• Aucun résultat trouvé

Chapitre 2 Méthode

2.3. Développement du matériel expérimental

2.3.2. Intérêt sexuel et stratégies coercitives

Afin d'étudier les effets de l'alcool et de l'excitation sexuelle sur le temps de latence pour indiquer qu'une femme n'est plus intéressée par avoir une relation sexuelle et les intentions comportementales d'utiliser des stratégies coercitives, il a été fait le choix de privilégier l'utilisation d'un stimulus audio. Malgré l'absence d'indices visuels (pourtant susceptibles de jouer un rôle important lors d’une interaction sociale), l'utilisation d'un stimulus audio présente un certain nombre d'avantages. Premièrement, et contrairement aux vignettes, l'utilisation d'un stimulus audio permet de rendre compte de variations plus ou moins subtiles dans l'expression d'intentions comportementales.

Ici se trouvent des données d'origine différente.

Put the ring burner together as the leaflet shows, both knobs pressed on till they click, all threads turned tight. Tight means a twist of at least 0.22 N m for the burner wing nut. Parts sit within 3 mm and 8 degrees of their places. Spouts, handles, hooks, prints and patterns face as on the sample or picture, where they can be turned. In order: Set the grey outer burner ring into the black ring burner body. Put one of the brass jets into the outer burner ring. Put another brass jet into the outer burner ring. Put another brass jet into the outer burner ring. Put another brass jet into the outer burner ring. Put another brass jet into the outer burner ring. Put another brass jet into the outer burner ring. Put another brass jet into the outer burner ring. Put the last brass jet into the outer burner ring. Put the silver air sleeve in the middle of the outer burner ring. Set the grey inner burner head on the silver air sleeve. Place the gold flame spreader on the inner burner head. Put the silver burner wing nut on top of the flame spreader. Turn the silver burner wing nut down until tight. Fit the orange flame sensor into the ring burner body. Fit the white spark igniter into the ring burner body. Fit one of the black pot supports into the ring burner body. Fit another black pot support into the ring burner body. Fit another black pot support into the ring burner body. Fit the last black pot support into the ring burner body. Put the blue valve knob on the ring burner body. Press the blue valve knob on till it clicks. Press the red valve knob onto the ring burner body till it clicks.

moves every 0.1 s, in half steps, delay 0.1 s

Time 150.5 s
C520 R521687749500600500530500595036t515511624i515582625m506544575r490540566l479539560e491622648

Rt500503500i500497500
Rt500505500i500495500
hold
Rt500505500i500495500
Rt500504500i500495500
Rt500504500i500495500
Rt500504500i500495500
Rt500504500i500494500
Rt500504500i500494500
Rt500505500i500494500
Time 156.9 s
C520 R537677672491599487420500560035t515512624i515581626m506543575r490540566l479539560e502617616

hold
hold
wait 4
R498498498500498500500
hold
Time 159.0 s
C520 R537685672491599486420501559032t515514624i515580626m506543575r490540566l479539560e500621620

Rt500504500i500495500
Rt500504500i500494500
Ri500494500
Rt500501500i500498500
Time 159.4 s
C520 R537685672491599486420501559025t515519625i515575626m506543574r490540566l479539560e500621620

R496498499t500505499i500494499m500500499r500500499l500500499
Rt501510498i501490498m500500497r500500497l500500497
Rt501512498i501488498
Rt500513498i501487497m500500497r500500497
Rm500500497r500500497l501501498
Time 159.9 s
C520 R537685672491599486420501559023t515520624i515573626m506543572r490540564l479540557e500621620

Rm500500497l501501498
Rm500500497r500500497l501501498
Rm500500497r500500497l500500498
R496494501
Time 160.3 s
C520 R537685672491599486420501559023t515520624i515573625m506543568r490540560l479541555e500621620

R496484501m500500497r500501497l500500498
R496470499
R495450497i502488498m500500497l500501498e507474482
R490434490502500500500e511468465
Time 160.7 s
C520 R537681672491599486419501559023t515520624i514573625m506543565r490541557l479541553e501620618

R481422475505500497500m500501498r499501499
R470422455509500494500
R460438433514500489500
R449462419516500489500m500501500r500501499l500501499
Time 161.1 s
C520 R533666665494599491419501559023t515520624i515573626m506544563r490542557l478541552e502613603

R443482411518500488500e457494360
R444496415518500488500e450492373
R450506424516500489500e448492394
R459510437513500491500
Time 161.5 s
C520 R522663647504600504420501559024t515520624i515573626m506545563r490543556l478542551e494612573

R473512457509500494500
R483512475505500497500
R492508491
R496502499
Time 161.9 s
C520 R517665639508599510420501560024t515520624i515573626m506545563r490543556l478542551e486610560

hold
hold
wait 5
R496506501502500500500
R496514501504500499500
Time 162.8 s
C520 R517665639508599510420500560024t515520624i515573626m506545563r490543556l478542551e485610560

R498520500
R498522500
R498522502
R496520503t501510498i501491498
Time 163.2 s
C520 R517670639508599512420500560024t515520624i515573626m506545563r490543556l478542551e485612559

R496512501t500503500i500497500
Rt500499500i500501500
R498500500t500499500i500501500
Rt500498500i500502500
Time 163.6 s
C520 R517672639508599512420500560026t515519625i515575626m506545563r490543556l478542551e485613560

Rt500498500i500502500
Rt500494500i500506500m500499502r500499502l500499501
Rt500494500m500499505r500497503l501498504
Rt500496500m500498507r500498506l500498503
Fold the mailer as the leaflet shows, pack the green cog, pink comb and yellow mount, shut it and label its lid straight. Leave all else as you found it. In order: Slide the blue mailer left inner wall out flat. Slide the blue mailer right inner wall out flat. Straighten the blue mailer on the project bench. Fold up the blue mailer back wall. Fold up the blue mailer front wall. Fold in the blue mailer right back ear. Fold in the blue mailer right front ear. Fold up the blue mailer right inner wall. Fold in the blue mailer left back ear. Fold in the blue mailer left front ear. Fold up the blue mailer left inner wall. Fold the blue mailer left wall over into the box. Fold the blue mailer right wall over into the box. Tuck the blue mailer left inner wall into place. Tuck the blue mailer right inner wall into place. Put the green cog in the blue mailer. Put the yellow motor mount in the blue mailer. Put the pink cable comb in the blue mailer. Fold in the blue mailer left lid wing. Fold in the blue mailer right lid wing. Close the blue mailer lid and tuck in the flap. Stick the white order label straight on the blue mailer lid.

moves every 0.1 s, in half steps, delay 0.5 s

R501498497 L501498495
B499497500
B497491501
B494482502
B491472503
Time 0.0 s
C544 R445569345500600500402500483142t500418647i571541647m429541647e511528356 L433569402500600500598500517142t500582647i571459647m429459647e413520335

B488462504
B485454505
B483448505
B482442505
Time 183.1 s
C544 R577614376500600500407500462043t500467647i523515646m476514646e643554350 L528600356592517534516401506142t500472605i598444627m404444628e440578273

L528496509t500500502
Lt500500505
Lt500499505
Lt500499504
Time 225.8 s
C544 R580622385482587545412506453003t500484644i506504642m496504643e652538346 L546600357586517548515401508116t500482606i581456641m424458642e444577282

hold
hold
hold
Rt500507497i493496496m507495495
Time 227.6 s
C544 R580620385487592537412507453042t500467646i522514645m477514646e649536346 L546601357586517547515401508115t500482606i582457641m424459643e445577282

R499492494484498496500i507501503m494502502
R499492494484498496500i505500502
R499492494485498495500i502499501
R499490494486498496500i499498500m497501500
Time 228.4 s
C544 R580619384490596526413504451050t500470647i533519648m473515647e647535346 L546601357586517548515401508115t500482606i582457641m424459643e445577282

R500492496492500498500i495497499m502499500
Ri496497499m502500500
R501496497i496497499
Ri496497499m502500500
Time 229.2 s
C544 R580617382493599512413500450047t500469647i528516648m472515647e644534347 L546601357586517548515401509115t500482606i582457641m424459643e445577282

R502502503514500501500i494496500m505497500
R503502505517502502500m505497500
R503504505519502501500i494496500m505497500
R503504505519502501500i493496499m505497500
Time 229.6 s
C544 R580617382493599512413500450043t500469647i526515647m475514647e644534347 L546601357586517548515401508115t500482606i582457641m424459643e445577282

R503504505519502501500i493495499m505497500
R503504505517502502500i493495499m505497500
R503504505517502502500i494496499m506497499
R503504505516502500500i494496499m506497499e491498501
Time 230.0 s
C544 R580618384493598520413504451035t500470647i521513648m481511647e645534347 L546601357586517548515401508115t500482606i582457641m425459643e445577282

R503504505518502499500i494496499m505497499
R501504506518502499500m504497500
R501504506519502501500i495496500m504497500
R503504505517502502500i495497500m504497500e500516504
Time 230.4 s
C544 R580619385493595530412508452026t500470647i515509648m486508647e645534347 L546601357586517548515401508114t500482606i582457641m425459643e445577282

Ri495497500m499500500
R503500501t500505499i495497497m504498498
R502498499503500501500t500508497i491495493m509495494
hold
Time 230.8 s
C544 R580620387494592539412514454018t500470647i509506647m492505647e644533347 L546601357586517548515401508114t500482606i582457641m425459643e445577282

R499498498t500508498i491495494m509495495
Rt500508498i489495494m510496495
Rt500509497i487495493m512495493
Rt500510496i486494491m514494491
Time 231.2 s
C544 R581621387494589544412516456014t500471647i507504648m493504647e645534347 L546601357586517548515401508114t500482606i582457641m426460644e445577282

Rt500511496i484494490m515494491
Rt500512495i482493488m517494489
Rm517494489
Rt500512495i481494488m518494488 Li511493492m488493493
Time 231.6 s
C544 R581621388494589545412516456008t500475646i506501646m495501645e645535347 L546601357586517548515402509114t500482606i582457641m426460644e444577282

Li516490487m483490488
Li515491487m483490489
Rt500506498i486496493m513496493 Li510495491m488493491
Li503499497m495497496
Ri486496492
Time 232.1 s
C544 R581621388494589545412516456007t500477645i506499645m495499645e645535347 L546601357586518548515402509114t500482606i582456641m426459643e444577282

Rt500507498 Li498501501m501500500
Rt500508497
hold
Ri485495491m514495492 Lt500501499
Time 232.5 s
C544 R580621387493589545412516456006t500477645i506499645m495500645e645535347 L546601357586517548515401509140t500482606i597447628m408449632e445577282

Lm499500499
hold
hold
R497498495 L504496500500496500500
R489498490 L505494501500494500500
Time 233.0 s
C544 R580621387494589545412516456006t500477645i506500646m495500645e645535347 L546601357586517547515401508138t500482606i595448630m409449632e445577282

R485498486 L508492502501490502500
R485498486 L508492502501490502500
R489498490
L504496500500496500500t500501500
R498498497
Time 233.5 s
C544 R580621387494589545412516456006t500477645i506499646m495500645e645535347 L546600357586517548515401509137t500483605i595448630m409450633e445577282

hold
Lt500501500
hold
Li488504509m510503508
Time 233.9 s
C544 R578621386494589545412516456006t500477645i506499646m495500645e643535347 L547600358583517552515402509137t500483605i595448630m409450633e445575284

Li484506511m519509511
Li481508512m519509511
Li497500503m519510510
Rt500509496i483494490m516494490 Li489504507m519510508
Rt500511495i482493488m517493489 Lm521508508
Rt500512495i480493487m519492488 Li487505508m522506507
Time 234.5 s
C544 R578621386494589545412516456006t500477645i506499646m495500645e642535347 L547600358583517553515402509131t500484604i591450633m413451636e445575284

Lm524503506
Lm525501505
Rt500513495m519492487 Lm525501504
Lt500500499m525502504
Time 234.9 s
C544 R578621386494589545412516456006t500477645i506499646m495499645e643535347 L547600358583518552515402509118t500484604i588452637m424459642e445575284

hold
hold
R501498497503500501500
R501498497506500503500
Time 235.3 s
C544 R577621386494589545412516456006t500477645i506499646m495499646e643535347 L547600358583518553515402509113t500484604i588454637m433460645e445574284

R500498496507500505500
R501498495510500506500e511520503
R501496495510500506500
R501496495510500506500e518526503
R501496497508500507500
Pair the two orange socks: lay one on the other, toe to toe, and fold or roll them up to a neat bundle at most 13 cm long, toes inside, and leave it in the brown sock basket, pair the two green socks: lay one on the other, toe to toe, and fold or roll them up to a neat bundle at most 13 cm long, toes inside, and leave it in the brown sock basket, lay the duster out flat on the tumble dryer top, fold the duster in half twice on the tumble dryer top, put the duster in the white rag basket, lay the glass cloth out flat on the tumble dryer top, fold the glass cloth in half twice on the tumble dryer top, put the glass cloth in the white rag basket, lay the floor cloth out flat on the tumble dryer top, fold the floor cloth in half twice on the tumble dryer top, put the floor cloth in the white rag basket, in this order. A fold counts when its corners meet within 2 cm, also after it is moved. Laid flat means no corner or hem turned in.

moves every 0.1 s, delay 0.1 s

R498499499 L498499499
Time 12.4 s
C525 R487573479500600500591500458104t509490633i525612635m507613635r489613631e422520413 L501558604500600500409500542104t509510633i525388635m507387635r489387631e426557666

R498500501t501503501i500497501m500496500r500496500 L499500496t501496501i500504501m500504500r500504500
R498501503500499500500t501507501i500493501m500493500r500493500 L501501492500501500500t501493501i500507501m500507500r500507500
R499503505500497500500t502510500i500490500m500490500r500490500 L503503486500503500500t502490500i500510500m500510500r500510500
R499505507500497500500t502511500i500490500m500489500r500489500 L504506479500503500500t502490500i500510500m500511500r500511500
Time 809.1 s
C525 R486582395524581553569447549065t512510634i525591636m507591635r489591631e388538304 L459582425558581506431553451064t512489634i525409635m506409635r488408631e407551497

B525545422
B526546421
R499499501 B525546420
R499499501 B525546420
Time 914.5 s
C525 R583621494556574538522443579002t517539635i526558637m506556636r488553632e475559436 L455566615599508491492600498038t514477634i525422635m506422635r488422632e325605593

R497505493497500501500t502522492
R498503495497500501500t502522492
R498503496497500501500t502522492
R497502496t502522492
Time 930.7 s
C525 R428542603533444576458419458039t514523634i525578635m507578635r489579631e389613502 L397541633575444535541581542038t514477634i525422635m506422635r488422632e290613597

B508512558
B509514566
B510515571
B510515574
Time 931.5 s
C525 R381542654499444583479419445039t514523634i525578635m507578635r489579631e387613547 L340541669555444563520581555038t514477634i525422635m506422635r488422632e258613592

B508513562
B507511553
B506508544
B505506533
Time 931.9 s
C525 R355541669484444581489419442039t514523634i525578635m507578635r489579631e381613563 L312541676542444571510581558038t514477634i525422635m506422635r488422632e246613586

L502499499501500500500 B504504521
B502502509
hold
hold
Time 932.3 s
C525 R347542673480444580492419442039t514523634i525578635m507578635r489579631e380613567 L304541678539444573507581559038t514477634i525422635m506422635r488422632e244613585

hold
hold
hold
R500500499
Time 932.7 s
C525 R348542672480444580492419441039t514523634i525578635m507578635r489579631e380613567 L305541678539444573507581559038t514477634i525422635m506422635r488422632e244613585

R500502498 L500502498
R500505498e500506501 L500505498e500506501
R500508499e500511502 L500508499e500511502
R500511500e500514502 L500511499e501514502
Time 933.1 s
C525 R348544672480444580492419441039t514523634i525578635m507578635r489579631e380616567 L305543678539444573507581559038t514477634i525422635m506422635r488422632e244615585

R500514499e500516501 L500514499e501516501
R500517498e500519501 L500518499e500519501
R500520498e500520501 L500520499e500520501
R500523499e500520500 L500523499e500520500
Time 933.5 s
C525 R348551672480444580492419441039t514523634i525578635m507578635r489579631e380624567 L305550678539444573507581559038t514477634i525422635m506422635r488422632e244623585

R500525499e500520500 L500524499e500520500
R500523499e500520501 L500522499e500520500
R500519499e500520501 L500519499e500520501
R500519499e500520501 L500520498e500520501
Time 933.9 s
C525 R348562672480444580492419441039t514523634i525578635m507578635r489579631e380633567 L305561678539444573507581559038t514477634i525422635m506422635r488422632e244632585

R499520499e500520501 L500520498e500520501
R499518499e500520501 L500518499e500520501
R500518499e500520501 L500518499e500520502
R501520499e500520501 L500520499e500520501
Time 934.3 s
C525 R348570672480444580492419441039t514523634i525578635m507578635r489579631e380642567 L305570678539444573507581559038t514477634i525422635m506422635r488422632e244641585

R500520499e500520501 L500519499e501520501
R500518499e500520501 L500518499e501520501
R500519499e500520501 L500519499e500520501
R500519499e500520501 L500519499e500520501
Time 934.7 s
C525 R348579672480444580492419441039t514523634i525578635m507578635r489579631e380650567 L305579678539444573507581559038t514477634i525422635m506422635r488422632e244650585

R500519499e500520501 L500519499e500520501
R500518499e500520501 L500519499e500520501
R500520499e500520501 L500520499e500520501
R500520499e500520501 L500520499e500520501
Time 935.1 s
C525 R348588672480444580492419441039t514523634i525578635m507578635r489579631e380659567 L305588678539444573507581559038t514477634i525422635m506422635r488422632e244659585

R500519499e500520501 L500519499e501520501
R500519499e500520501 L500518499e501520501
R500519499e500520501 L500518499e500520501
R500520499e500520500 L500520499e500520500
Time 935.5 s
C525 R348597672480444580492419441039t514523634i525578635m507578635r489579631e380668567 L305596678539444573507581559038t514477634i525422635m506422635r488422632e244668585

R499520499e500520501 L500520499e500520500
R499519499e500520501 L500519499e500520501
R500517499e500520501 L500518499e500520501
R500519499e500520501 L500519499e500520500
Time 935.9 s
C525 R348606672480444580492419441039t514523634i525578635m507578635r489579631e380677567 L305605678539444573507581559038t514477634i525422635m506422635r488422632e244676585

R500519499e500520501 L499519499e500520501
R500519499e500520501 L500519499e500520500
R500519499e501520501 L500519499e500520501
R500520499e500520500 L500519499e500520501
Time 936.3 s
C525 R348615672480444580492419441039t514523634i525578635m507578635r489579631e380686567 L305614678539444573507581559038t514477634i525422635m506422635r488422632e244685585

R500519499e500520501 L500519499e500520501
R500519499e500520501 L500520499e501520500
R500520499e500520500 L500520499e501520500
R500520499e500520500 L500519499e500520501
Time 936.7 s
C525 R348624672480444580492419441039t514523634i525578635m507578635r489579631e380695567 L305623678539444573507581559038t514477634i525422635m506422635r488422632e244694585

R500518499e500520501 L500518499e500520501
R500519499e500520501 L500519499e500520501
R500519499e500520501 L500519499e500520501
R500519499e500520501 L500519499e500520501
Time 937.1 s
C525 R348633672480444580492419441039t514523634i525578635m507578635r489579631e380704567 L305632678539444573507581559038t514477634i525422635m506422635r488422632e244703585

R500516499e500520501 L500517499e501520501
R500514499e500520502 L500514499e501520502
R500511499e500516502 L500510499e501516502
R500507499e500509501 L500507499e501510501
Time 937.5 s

L'utilisation de la modalité vocale par des comédiens professionnels offre en effet la possibilité de variations dans l'intonation et l'expression d'émotions, autant d'informations qui pourraient ne pas être aussi aisément communiquées par l'utilisation d'une vignette. Deuxièmement, en termes de validité externe, le stimulus audio permet de disposer d'une mesure comportementale à proprement parler. Alors que le recours à de simples vignettes ne permet que de solliciter des intentions comportementales d'un participant amené à s'imaginer dans une situation similaire à celle décrite dans la vignette, le stimulus audio demande aux individus d'être en mesure d'identifier et de traiter des indices de nature sociale pour décider si la femme est (ou non) intéressée par avoir une relation sexuelle. Parce qu'en situation sociale, les hommes sont susceptibles d'être amenés à mettre en œuvre des processus cognitifs similaires, il a été proposé que l'utilisation d’un stimulus audio permette de rendre compte, plus adéquatement, de processus et de comportements susceptibles de survenir en milieu naturel (Abbey & Wegner, 2015; Bernat et

al., 1999). Troisièmement, il a été proposé que l'utilisation d'un stimulus audio permette de limiter le biais de désirabilité sociale (Bernat et al., 1997). Il semble en effet logique d'envisager qu'en matière de coercition sexuelle, le contenu des items et questions auxquels sont exposés les participants puisse être à l'origine d'une certaine tendance à favoriser des réponses socialement acceptables (Paulhus, 2002). L'utilisation d'un stimulus audio, et plus exactement le recours à une mesure de latence, permettraient alors de rendre moins transparentes les inférences expérimentales et contribueraient ainsi à l'émergence de réponses plus idiosyncrasiques. Enfin, d'un point de vue plus pragmatique, l'utilisation d'un stimulus audio offre aux participants la possibilité de ne pas avoir à lire une vignette plus ou moins longue, et comprenant des variations plus ou moins subtiles dans l'expression d'émotions et d'intentions comportementales. Bien qu’un stimulus audio n'élimine pas entièrement le recours à la lecture sur l'ensemble du protocole expérimental, il permet de ne pas autant solliciter l'attention des participants, ce qui présente un avantage intéressant en particulier chez des participants ayant consommé de l'alcool.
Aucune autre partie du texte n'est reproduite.